This document provides industry guidance and best practices for
integrating PQC algorithms into constrained devices. It explores key
storage strategies, ephemeral key management, and performance
optimizations specific to resource-limited environments. One
approach to mitigating storage constraints is seed-based key
generation, where only a small seed is stored instead of the full
private key, as supported by PQC schemes like ML-DSA and SLH-DSA.
However, this technique increases computational overhead due to the
need to derive full private keys on demand, a classic computation-
versus-storage tradeoff. The document also discusses considerations
for ephemeral key generation in protocols like TLS and IPsec, along
with techniques to optimize PQC signature operations to enhance
performance within constrained crytographic modules.
This document focuses on the use of PQC algorithms in constrained
devices, specifically the three algorithms finalized by NIST: ML-DSA,
ML-KEM, and SLH-DSA. While other PQC algorithms, such as stateful
hash-based signatures, also provide post-quantum security, they are
not covered in this version of the document. Future revisions may
expand the scope to include additional PQC algorithms.

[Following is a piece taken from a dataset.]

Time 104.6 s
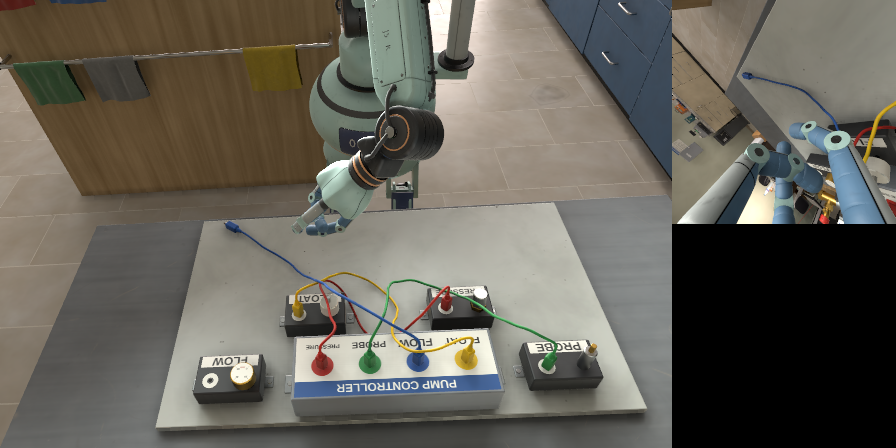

2. Key Management in Constrained Devices for PQC
The embedded cryptographic components used in constrained devices are
designed to securely manage cryptographic keys, often under strict
limitations in memory, storage capacity, and computational resources.
These limitations are further exhausted by the increased key sizes
and computational demands of PQC algorithms.
One mitigation of storage limitations is to store only the seed
rather than the full expanded private key, as the seed is far smaller
and can derive the expanded private key as necessary.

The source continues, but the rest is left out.